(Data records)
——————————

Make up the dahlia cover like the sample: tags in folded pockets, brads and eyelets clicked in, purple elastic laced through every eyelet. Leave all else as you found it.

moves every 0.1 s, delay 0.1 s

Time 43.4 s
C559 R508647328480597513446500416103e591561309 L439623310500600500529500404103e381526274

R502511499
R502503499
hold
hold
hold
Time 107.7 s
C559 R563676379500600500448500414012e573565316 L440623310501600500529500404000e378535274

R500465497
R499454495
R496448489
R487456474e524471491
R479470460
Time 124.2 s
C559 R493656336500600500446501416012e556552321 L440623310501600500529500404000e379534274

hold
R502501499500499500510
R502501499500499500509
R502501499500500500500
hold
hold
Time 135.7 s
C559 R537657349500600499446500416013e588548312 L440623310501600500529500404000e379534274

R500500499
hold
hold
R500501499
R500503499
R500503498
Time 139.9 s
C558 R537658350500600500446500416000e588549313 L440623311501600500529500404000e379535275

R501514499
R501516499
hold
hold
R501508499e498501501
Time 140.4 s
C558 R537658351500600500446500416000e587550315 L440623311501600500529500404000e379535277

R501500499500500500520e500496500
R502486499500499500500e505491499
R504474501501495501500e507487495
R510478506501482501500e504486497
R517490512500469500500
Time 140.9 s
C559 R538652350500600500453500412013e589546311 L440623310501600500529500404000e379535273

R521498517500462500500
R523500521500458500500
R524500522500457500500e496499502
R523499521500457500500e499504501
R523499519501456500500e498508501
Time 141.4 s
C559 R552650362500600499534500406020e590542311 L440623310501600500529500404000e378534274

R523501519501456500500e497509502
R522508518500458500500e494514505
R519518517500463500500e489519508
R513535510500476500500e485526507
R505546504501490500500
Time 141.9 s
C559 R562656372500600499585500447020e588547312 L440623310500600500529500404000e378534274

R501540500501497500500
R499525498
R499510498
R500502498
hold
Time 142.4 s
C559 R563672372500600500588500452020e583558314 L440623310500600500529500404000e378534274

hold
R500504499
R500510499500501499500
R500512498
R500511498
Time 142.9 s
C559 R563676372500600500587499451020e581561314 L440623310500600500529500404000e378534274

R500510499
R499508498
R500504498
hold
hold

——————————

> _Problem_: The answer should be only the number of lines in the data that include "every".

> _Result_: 2